Using Notebooks in Databricks for Machine Learning
When a business is wanting to explore their data for bottlenecks and factors that contribute to customer happiness, they may try some Machine Learning models to find patterns. These models can be extremely valuable to a company and provide insights that a human would have never noticed. To generate these models, data is needed. Usually quite a bit of data.
Across the whole pipeline of building a useful model, several groups are required. Data engineers to pull in and standardize data, data scientists to create and test models, and software engineers to allow access to the model with new data. Other groups will have a stake in the process like managers and an IT department. Finding a platform to unify these groups and ease development is a hefty task. That’s where Databricks comes in.
What is Databricks?
Databricks is a platform, built on top of Apache Spark, designed for processing large amounts of data for data analysis. The founders of Databricks are the founders of Apache Spark and Databricks remains the largest contributor to the open source platform. Apache Spark is designed to efficiently process data used in iterative algorithms by making use of a cache and minimizing disk usage. Machine Learning models are a great example of the work that Apache is optimized for.

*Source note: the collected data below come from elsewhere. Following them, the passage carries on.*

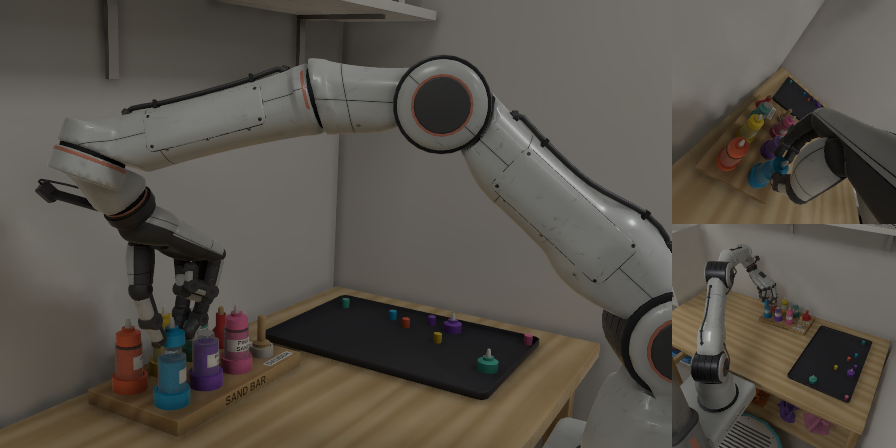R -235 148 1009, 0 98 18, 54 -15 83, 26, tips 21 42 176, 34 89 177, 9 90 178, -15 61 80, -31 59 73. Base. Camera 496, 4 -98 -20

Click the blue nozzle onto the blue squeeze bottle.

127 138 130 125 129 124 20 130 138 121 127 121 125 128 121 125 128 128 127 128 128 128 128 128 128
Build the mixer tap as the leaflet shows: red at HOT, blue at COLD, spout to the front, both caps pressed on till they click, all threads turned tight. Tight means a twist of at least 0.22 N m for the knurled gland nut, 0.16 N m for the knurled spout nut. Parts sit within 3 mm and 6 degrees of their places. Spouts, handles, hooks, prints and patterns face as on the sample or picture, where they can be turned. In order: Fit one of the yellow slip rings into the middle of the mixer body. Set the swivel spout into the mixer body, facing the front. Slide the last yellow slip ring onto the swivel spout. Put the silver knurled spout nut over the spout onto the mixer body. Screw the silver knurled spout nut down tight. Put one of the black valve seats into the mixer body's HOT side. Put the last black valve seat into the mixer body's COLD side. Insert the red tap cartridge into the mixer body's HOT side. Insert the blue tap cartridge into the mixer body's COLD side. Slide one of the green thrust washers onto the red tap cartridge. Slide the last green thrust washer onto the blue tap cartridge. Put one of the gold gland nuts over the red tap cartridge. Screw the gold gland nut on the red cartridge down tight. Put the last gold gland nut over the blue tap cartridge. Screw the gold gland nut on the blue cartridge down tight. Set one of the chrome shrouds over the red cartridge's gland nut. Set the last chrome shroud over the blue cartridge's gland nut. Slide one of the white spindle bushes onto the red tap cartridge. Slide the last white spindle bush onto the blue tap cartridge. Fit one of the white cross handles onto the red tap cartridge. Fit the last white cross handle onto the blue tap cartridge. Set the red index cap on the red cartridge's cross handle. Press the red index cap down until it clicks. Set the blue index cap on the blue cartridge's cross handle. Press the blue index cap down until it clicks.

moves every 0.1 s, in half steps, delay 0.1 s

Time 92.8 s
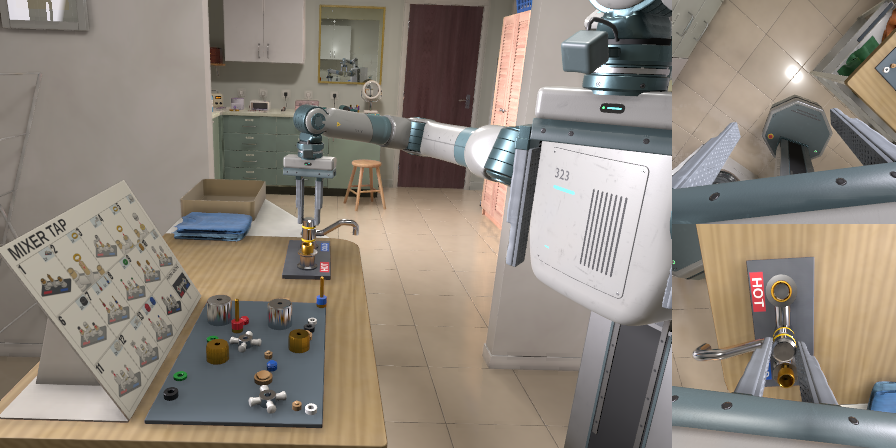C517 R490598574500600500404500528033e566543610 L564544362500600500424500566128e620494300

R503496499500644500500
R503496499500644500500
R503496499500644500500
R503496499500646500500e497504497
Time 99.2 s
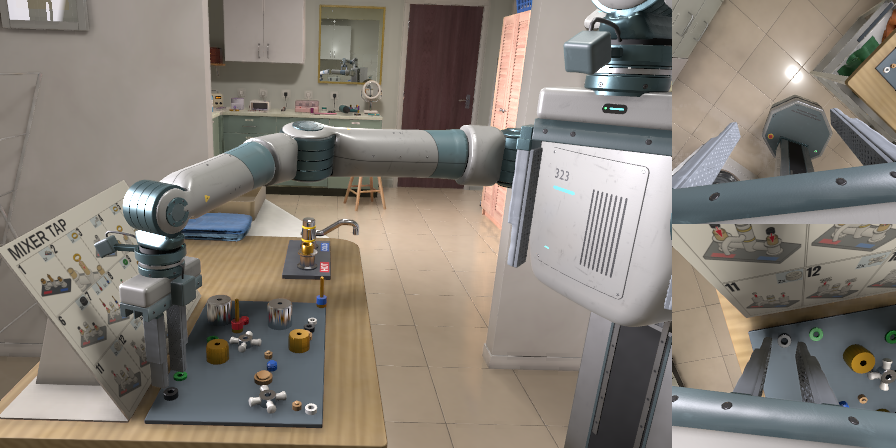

Notebooks are one of the services that Databricks offers. Think of a notebook as a word document that you can inject code into. The document is broken up into blocks of code, plain text, or graphs. Any data that is created in one block of code can be used in a later block. A simple use case of this would be pulling data in, cleaning it, and storing it in a variable or table in one block of code. Then somewhere later in the document, the data can be accessed for putting into a model. The notebook must be attached to a cluster which powers the code and data for the notebook.
By having one notebook where the whole team is working, collaboration is made much simpler. This eliminates the need for emailing files or pulling code from a repository. It’s all in one document that the team can access through a browser. The notebook is transparent with the code that is added, so all can see the progress that is being made and catch errors early in development.
Databricks offers you a choice with the language that you use in the notebook. You can use SQL, Python, Java, R, or Scala interchangeably. You’re not locked into one language for the entire document. Each person involved in the project can use the language that they are most comfortable with. This allows for each person to utilize their skills in the notebook, while not limiting others to their language.
Speed and Ability
Running a simulation of a model can take several hours to give one result. While trying to generate the right model, you’ll need to test several different ones. The time needed to run all these tests will quickly add up if you can’t run each one in a reasonable time. When you run a model through a notebook, you make use of a cluster that you have set up in Databricks. The cluster is optimized for these sorts of operations and you can see a significantly faster run time of a model in the cluster than on a local computer. This gives teams the ability to quickly test models and even try different ones that they previously wouldn’t have had time for.
The languages may have some basic Machine Learning models built in like linear regression in R. If you need a more complex model, you’ll probably need to use a package that has the functionality built in. Fortunately, notebooks allow 3rd party packages to be used. This gives you the full power of each language that you would expect outside of a notebook. It also gives you the ability to bring in your existing code and use inside the notebook.
Ease of Understanding
One of the great challenges of building a model is not exploring the data and running tests on it. It’s showing these models to management and presenting it in a meaningful way that they can digest. You can use the notebook to create a professional document for a presentation about the models you have created.
Notebooks allow the use of some basic graphs and images to highlight the data and models. However, there isn’t much customization supported natively. To overcome this, you can make use of other packages, such as ggplot2, to add sleek graphs and visuals. Including some of these in a presentation can help make the data stick with your audience and gives them something tangible that they can understand.
The notebooks offered from Databricks are a great choice to effectively make use of the platform. The only cost incurred for a notebook is the compute time it takes to run each section of code in the notebook. With fast runtimes, the time saved for running each model will greatly outweigh the cost of the platform. Businesses should consider using a notebook for their models if they want quick development time and high understanding with their models.